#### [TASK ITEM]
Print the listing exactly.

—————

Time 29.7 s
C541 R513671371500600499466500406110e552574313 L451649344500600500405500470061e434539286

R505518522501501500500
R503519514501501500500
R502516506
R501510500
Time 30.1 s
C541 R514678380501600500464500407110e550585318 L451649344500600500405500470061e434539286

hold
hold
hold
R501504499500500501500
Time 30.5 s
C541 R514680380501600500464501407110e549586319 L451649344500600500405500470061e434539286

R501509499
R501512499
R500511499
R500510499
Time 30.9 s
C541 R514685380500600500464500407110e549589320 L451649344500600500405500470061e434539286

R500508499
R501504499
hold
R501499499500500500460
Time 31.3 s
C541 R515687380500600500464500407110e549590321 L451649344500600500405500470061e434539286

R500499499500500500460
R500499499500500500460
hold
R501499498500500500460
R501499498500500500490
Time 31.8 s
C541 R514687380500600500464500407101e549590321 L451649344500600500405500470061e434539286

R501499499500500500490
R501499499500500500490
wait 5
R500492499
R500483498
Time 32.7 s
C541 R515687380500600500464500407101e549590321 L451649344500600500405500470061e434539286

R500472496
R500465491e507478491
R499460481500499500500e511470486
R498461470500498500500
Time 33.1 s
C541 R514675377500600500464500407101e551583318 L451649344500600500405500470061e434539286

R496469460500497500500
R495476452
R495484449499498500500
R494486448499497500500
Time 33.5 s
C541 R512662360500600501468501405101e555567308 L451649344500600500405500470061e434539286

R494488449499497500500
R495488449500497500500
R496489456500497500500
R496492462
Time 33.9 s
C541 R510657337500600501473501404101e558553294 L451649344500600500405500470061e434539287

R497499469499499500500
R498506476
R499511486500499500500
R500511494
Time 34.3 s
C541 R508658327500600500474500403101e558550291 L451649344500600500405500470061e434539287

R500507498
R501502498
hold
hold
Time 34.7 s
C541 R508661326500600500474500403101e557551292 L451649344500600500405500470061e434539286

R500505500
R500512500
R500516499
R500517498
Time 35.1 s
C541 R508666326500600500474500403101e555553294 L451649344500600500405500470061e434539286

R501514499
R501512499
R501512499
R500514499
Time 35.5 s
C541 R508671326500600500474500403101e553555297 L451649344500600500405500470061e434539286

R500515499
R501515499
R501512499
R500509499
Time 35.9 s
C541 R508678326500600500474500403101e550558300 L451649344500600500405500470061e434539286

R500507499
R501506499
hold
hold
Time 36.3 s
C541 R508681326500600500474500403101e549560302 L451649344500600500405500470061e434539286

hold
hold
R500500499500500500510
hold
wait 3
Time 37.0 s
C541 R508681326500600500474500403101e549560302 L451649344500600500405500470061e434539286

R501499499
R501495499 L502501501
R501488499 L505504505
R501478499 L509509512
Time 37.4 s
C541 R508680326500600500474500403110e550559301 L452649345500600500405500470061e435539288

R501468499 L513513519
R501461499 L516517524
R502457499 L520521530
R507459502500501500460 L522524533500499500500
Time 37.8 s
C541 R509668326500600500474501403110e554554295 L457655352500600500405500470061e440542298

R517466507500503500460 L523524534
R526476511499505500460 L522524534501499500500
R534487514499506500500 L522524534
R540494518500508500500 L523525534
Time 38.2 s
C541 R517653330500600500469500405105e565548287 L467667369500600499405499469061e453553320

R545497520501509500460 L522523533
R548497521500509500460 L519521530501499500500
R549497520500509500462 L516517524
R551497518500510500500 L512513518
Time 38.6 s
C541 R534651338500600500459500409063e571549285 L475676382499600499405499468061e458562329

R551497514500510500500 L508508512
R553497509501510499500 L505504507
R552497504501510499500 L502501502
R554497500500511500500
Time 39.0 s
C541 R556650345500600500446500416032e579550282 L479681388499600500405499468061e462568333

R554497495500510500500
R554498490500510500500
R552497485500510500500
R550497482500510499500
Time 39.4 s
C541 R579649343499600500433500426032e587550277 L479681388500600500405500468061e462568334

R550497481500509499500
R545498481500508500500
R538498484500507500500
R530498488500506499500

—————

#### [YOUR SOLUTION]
Time 29.7 s
C541 R513671371500600499466500406110e552574313 L451649344500600500405500470061e434539286

R505518522501501500500
R503519514501501500500
R502516506
R501510500
Time 30.1 s
C541 R514678380501600500464500407110e550585318 L451649344500600500405500470061e434539286

hold
hold
hold
R501504499500500501500
Time 30.5 s
C541 R514680380501600500464501407110e549586319 L451649344500600500405500470061e434539286

R501509499
R501512499
R500511499
R500510499
Time 30.9 s
C541 R514685380500600500464500407110e549589320 L451649344500600500405500470061e434539286

R500508499
R501504499
hold
R501499499500500500460
Time 31.3 s
C541 R515687380500600500464500407110e549590321 L451649344500600500405500470061e434539286

R500499499500500500460
R500499499500500500460
hold
R501499498500500500460
R501499498500500500490
Time 31.8 s
C541 R514687380500600500464500407101e549590321 L451649344500600500405500470061e434539286

R501499499500500500490
R501499499500500500490
wait 5
R500492499
R500483498
Time 32.7 s
C541 R515687380500600500464500407101e549590321 L451649344500600500405500470061e434539286

R500472496
R500465491e507478491
R499460481500499500500e511470486
R498461470500498500500
Time 33.1 s
C541 R514675377500600500464500407101e551583318 L451649344500600500405500470061e434539286

R496469460500497500500
R495476452
R495484449499498500500
R494486448499497500500
Time 33.5 s
C541 R512662360500600501468501405101e555567308 L451649344500600500405500470061e434539286

R494488449499497500500
R495488449500497500500
R496489456500497500500
R496492462
Time 33.9 s
C541 R510657337500600501473501404101e558553294 L451649344500600500405500470061e434539287

R497499469499499500500
R498506476
R499511486500499500500
R500511494
Time 34.3 s
C541 R508658327500600500474500403101e558550291 L451649344500600500405500470061e434539287

R500507498
R501502498
hold
hold
Time 34.7 s
C541 R508661326500600500474500403101e557551292 L451649344500600500405500470061e434539286

R500505500
R500512500
R500516499
R500517498
Time 35.1 s
C541 R508666326500600500474500403101e555553294 L451649344500600500405500470061e434539286

R501514499
R501512499
R501512499
R500514499
Time 35.5 s
C541 R508671326500600500474500403101e553555297 L451649344500600500405500470061e434539286

R500515499
R501515499
R501512499
R500509499
Time 35.9 s
C541 R508678326500600500474500403101e550558300 L451649344500600500405500470061e434539286

R500507499
R501506499
hold
hold
Time 36.3 s
C541 R508681326500600500474500403101e549560302 L451649344500600500405500470061e434539286

hold
hold
R500500499500500500510
hold
wait 3
Time 37.0 s
C541 R508681326500600500474500403101e549560302 L451649344500600500405500470061e434539286

R501499499
R501495499 L502501501
R501488499 L505504505
R501478499 L509509512
Time 37.4 s
C541 R508680326500600500474500403110e550559301 L452649345500600500405500470061e435539288

R501468499 L513513519
R501461499 L516517524
R502457499 L520521530
R507459502500501500460 L522524533500499500500
Time 37.8 s
C541 R509668326500600500474501403110e554554295 L457655352500600500405500470061e440542298

R517466507500503500460 L523524534
R526476511499505500460 L522524534501499500500
R534487514499506500500 L522524534
R540494518500508500500 L523525534
Time 38.2 s
C541 R517653330500600500469500405105e565548287 L467667369500600499405499469061e453553320

R545497520501509500460 L522523533
R548497521500509500460 L519521530501499500500
R549497520500509500462 L516517524
R551497518500510500500 L512513518
Time 38.6 s
C541 R534651338500600500459500409063e571549285 L475676382499600499405499468061e458562329

R551497514500510500500 L508508512
R553497509501510499500 L505504507
R552497504501510499500 L502501502
R554497500500511500500
Time 39.0 s
C541 R556650345500600500446500416032e579550282 L479681388499600500405499468061e462568333

R554497495500510500500
R554498490500510500500
R552497485500510500500
R550497482500510499500
Time 39.4 s
C541 R579649343499600500433500426032e587550277 L479681388500600500405500468061e462568334

R550497481500509499500
R545498481500508500500
R538498484500507500500
R530498488500506499500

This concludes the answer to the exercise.